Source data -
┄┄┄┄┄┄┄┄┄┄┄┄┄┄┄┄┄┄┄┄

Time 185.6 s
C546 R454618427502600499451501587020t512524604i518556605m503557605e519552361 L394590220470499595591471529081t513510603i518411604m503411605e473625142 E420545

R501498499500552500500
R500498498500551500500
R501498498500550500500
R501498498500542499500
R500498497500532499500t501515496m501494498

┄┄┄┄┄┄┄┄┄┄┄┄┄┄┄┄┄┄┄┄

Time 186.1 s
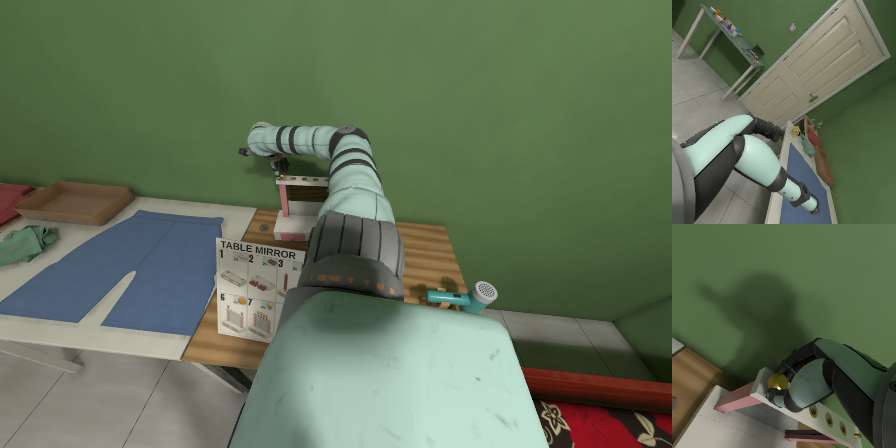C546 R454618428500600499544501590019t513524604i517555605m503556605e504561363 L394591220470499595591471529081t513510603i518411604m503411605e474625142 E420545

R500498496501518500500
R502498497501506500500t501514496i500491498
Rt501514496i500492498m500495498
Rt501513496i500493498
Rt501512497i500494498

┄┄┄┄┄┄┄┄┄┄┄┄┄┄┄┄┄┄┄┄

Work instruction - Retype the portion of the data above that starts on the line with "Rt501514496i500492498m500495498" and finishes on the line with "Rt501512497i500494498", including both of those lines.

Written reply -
Rt501514496i500492498m500495498
Rt501513496i500493498
Rt501512497i500494498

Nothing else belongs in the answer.